予報雨

ぐしゃりと潰れた花びらが、雨で濡れた地面を覆いまだら模様を形成している。先ほどまで綺麗だったその花弁に、生前の美しさはもうない。
その片隅で木に寄りかかりながら、ぼんやりと空を見上げた。

まだ、首を持ち上げる力が残っていたらしい。なんて、木に頭を預け冷静になり始めている自分に笑ってしまう。

帳はまだ上がっていないか、この近くに残穢は感じられないし、先程の呪霊も祓った。あとは、補助監督に電話をして、迎えに来てもらって、高専に帰れば任務完了だ。

だけど、自分の意思では動かなくなったこの足のせいで、ここから立ち上がることさえもできない。硝子はこれを治せるだろうか。

なんて思いながらも、伊地知さんに連絡を取ると同時に位置情報と現在の自身の状況を伝えると、慌てて電話を切られた。
別に足が動かないだけで、何かに挟まれているわけでも、血が出ているわけでも、ましてや死にそうになっているわけでもない。


霧雨が降り出す中、はぁと深くため息をつく。
まさかこんなことになるとはなぁ、なんてつい数ヶ月前までの自分を思い出す。
宮城で先生やって、教え子にくっついて東京まで来て、呪術師に復帰までしてしまった。
まさか、以前の等級が継続されているとは思わなかったけど。

それによって、有休明けにこんなにも面倒な任務をふられこのザマだ。まぁ、死んでないだけマシだろう。


「町田さん!無事ですか!」
「あ、伊地知さん。お疲れ様です。」
「お疲れ様ってそんな呑気なこと言っている場合ではないでしょう!」


珍しく鬼の剣幕、とはいかないが険しい顔をする彼に驚きながら、目の前にしゃがみ込んだ背中を見つめる。

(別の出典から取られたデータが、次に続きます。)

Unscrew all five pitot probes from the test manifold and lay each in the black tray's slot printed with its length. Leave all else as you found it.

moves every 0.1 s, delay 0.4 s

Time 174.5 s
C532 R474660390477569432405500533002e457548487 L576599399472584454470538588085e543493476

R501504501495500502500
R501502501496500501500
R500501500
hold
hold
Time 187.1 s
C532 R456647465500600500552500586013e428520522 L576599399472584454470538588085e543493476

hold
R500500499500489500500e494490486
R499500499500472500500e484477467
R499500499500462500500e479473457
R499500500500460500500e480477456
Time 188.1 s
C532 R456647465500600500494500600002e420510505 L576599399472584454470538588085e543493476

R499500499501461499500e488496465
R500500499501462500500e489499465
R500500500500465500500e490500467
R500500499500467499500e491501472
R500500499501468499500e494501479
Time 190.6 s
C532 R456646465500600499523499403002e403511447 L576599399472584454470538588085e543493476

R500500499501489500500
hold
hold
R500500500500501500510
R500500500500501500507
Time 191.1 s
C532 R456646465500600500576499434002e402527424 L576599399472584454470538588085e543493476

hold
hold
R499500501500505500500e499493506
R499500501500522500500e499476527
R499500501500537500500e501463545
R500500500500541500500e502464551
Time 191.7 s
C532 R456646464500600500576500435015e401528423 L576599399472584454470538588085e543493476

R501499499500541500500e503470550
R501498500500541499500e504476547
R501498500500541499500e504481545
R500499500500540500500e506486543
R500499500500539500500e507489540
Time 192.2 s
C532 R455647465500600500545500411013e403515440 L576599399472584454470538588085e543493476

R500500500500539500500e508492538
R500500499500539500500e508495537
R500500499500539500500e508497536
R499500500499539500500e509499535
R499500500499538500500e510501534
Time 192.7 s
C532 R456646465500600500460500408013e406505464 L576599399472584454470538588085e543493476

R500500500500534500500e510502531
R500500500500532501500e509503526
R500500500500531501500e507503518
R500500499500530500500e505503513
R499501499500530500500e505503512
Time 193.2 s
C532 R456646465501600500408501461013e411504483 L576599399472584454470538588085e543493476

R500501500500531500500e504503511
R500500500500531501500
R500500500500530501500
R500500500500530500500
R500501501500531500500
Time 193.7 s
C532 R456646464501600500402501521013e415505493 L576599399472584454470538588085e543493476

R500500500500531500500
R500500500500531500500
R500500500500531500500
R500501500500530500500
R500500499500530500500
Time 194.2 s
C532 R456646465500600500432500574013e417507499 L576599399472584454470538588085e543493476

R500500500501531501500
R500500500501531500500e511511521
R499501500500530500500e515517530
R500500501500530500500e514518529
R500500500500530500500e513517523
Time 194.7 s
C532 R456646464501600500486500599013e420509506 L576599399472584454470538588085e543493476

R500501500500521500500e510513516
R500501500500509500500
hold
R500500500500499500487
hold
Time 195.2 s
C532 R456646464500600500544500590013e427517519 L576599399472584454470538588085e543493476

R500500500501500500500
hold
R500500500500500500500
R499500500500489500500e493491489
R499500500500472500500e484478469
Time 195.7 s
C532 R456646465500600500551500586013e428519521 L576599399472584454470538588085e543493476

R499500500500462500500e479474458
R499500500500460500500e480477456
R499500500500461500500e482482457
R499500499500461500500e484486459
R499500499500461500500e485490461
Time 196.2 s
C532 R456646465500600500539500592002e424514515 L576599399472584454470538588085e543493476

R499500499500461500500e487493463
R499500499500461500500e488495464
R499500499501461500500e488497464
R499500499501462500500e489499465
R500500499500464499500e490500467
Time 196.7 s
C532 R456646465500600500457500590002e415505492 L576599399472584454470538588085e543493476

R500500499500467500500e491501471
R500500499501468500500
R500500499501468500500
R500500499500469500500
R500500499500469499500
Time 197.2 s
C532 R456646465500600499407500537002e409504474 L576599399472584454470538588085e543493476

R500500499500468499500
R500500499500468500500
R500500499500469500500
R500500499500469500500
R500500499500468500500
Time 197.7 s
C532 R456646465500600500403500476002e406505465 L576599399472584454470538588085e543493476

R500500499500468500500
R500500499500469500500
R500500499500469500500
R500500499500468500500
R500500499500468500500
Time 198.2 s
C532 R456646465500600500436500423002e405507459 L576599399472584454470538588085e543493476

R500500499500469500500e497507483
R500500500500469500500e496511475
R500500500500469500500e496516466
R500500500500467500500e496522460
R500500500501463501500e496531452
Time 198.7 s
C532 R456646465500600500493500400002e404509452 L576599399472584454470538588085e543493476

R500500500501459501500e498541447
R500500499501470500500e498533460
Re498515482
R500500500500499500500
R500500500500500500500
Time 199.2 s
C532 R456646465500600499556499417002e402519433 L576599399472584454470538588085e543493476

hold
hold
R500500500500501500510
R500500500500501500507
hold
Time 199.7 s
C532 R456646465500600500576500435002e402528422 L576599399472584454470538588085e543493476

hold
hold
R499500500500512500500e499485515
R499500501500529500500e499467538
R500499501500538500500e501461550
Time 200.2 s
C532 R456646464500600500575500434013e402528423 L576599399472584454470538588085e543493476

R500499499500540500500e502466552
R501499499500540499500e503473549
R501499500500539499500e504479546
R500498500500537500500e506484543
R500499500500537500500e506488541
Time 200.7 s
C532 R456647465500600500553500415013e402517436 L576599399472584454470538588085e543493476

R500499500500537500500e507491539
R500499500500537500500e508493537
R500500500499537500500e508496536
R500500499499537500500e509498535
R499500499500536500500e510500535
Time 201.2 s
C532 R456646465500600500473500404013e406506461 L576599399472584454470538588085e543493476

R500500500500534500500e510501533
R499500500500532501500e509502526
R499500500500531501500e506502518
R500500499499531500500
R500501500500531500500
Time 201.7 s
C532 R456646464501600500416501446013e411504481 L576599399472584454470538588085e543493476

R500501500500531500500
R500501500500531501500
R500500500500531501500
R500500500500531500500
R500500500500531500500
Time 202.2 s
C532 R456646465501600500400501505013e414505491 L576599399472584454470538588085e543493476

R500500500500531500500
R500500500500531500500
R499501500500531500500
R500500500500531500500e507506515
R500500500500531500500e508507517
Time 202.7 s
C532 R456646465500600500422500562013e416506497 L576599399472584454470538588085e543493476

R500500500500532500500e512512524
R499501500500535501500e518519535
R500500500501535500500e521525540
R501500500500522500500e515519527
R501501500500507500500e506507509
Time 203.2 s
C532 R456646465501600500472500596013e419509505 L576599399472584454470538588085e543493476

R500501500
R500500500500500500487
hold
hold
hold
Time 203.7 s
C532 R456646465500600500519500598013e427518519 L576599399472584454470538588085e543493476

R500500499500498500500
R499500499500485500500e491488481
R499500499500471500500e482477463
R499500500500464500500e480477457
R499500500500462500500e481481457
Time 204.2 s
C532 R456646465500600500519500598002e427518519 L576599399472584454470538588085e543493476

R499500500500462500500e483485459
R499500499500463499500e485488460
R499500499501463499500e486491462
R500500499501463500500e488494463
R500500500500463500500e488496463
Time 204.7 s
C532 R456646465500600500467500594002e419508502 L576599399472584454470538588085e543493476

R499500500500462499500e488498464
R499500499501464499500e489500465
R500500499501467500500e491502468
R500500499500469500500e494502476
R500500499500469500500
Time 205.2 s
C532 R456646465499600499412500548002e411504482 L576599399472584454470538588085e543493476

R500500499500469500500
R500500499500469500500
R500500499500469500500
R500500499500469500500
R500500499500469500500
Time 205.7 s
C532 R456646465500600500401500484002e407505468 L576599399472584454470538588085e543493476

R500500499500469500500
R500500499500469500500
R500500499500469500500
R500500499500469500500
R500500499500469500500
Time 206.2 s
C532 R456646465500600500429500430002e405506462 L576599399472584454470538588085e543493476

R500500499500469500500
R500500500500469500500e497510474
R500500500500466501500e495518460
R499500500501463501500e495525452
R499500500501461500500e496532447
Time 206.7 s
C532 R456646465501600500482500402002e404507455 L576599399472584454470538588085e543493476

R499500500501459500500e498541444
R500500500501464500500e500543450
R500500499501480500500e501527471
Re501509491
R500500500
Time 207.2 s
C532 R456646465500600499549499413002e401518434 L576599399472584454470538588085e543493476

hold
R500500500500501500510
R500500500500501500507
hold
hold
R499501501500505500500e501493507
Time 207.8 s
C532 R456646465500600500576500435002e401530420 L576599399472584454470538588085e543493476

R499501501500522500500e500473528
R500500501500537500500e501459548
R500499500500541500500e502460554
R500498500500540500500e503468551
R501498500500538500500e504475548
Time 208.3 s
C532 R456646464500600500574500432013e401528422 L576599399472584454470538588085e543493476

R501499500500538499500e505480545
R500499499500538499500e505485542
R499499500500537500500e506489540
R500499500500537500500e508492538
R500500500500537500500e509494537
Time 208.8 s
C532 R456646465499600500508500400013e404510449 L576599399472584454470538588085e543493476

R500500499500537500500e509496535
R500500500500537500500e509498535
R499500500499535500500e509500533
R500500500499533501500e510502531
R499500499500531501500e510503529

「申し訳ありませんが、今応援が誰も来れない状況です。ですから私が車まで運びます。」

そう言って、乗れと促すように差し出された背中。


「いや、でも」
「一刻を争うかもしれないんですよ!早くしてください!」

いつも以上に強い言葉を続ける伊地知さんに驚き、フラフラと迷い空中を漂っていた両手で、彼の肩を掴む。そのまま手の力と腹筋で体を持っていくと、太ももの裏に手が回り、フワッと体が浮いた。

相変わらずダランと垂れ下がる足には、やはり力は入らない。

「車はすぐそこですので。」

そう言って私を背負ったまま走り出した伊地知さんは、本当にすぐ近くに止めておいた車に私を乗せると、帳を上げ車を発進させた。

「呪霊は祓いましたし、非術師への影響も有りませんので、高専に戻って何か言われたら、そう言ってください。」
「えぇ、分かりました。」
「あと、報告書はなんとしても出すので…。あと、硝子に、もし足がダメだったら躊躇わずに教えてって言っといてください、誰よりも先に。あと…」
「町田さん、もう話さないでください。続きは高専に戻ったら聞きますから。」

いつにも増して強い口調の伊地知さんとバックミラー越しにごしに目が合う。


「いや、聞いて伊地知さん。なんとなく今言わないとダメな気がするから。
もし、もしもね、多分ないとは思うけど、ダメだったら綺麗に解剖してよって、あと、悟には感謝してるって、また呪術師になれて感謝してるよって言っといて下さい。」
「分かりました、分かりましたから、もう話さないで」
「じゃあ、そうします。少し眠っても?」
「え、えぇ。もう少しで病院に着きますから。」


焦った伊地知さんの声を、ぼんやりとした頭で聞き流しながら、目を閉じた。なんだか、遺言みたいじゃなかったか?なんて、珍しくセンチメンタルな気分になっている自分が可笑しくて、それでも笑うよりも先にドッと疲れが襲ってきて、そのまま暗闇に飲み込まれた。

最後に、濡れた窓から見えたのは東京のビル群だった、ような気がする。